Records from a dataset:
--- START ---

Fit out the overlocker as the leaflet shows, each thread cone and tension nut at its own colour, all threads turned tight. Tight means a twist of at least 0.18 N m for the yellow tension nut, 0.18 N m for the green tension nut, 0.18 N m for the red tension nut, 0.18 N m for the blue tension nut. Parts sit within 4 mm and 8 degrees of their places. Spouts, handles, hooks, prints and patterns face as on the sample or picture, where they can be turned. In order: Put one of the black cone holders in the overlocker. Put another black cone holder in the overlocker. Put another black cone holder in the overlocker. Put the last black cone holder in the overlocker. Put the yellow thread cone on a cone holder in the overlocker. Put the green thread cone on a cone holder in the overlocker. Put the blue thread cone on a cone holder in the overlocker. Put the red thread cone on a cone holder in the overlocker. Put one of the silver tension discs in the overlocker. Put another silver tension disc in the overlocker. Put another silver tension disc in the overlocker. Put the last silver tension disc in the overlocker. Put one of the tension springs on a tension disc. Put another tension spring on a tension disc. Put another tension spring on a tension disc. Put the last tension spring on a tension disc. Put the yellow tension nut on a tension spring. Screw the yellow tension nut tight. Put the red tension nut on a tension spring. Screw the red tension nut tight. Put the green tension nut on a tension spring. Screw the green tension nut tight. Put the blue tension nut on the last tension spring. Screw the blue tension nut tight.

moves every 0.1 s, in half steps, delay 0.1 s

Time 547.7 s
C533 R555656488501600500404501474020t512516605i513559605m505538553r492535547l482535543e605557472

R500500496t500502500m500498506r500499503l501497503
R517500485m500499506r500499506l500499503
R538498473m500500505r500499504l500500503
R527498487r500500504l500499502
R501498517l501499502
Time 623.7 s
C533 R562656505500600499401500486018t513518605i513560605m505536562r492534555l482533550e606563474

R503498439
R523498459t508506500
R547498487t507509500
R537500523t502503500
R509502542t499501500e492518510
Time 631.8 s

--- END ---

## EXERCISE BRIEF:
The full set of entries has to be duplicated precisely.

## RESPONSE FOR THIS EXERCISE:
Fit out the overlocker as the leaflet shows, each thread cone and tension nut at its own colour, all threads turned tight. Tight means a twist of at least 0.18 N m for the yellow tension nut, 0.18 N m for the green tension nut, 0.18 N m for the red tension nut, 0.18 N m for the blue tension nut. Parts sit within 4 mm and 8 degrees of their places. Spouts, handles, hooks, prints and patterns face as on the sample or picture, where they can be turned. In order: Put one of the black cone holders in the overlocker. Put another black cone holder in the overlocker. Put another black cone holder in the overlocker. Put the last black cone holder in the overlocker. Put the yellow thread cone on a cone holder in the overlocker. Put the green thread cone on a cone holder in the overlocker. Put the blue thread cone on a cone holder in the overlocker. Put the red thread cone on a cone holder in the overlocker. Put one of the silver tension discs in the overlocker. Put another silver tension disc in the overlocker. Put another silver tension disc in the overlocker. Put the last silver tension disc in the overlocker. Put one of the tension springs on a tension disc. Put another tension spring on a tension disc. Put another tension spring on a tension disc. Put the last tension spring on a tension disc. Put the yellow tension nut on a tension spring. Screw the yellow tension nut tight. Put the red tension nut on a tension spring. Screw the red tension nut tight. Put the green tension nut on a tension spring. Screw the green tension nut tight. Put the blue tension nut on the last tension spring. Screw the blue tension nut tight.

moves every 0.1 s, in half steps, delay 0.1 s

Time 547.7 s
C533 R555656488501600500404501474020t512516605i513559605m505538553r492535547l482535543e605557472

R500500496t500502500m500498506r500499503l501497503
R517500485m500499506r500499506l500499503
R538498473m500500505r500499504l500500503
R527498487r500500504l500499502
R501498517l501499502
Time 623.7 s
C533 R562656505500600499401500486018t513518605i513560605m505536562r492534555l482533550e606563474

R503498439
R523498459t508506500
R547498487t507509500
R537500523t502503500
R509502542t499501500e492518510
Time 631.8 s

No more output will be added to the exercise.